Even if this is only a ‘stage’, it is entirely clear that this is the state I belong in.

Of course I’ve been invited again and again through my lifetime to relax into this belonging, this reality. I’ve valued Buber for half a century, and when someone asked him if one could experience “I-Thou” with a tree, he answered yes. I’ve read about the Japanese artist who taught his students that if you wish to paint a tree, you should sit and look at it without picking up your brush until you “become” the tree. I’ve had a sense that this was possible. With or without LSD and whether we identified them or not, we have all had these experiences of interbeing with the non-human world, and I have as well, probably more often than even I was aware.

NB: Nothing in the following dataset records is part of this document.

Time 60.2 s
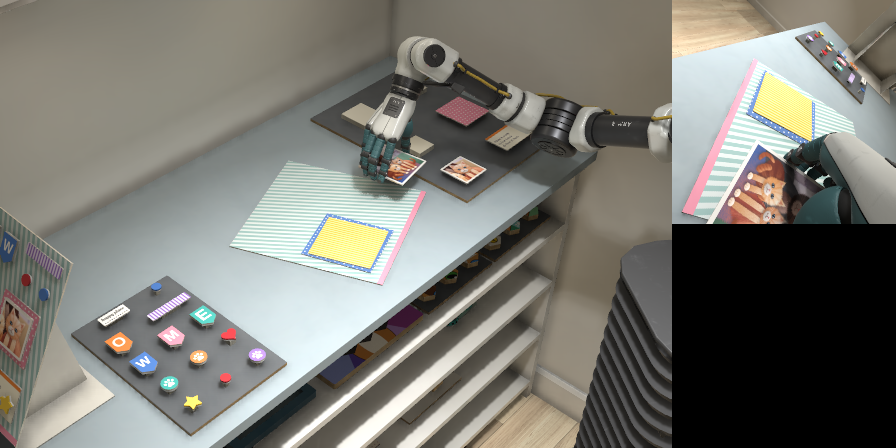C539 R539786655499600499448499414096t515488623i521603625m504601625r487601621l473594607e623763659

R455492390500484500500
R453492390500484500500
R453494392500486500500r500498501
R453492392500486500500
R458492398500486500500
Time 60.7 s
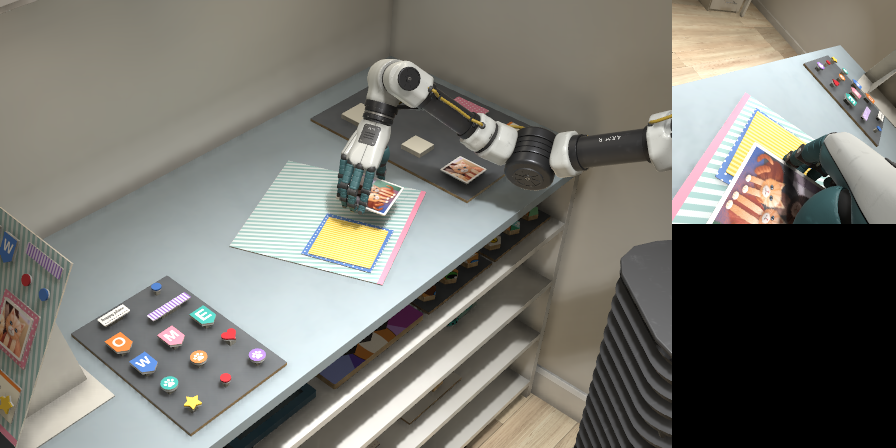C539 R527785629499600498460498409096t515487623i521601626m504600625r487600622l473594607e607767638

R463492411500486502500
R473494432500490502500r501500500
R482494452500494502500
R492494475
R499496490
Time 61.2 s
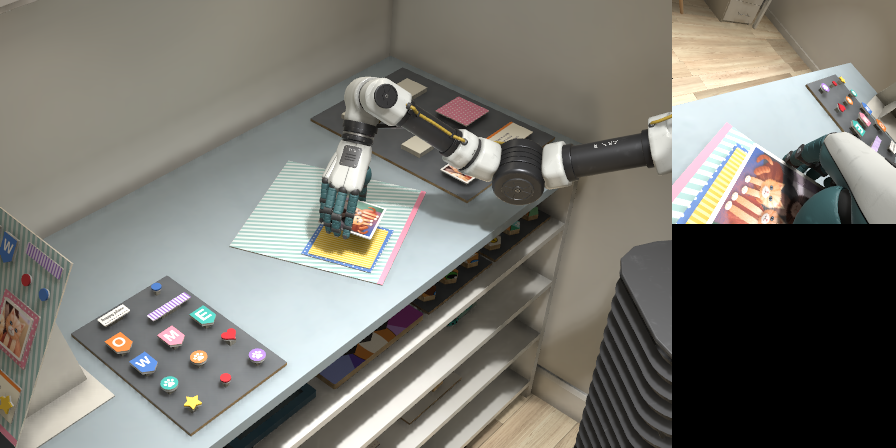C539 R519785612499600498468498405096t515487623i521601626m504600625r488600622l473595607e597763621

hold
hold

Still, it’s clear to me now: “Interbeing”—Thich Nhat Hanh’s skillful choice of a word for that undifferentiated mingling, rather than “interconnection” (the joining of two separate entities)—has been for me a question of discrete events rather than a relaxed and unremarkable confidence that this is my relationship to everything that is.

This shift of perception has awakened me to an even deeper appreciation of the yoga I practice almost daily, as I take in an aspect of that practice which I never fully realized and now has a profound and joyful meaning for me. Yoga which means “union” is often presented as the union of mind and body. I see now that the entire world of the asanas invites us to experience union not only as the union of our individual minds and bodies, but as our union with the entire animate and inanimate world—and it even asks us to dispense with those common distinctions. In a setting that is already powerfully conducive to experiences of non-self, we are invited to flow seamlessly and without differentiation into and through a dog, a lotus, a crow, a tree, a scorpion, a cobra, a warrior, a bridge, even a mountain.

Yoga intends us to know that in life as well as in the asanas, we participate boundlessly in the non-sentient as well as the sentient world.

Before we left the desert three years ago, during our last Chi Gong practice outside while the sun was brushing the mountains with her first light and lighting the ocotillos and the doves who were resting on the branches, Bettina chanted softly from some deep quiet place she often visits, “You are the desert. The desert is you.”

We are the desert with all of its inhabitants. We are the ocean. We are the noisy city. The desert, the ocean, the noisy city are us.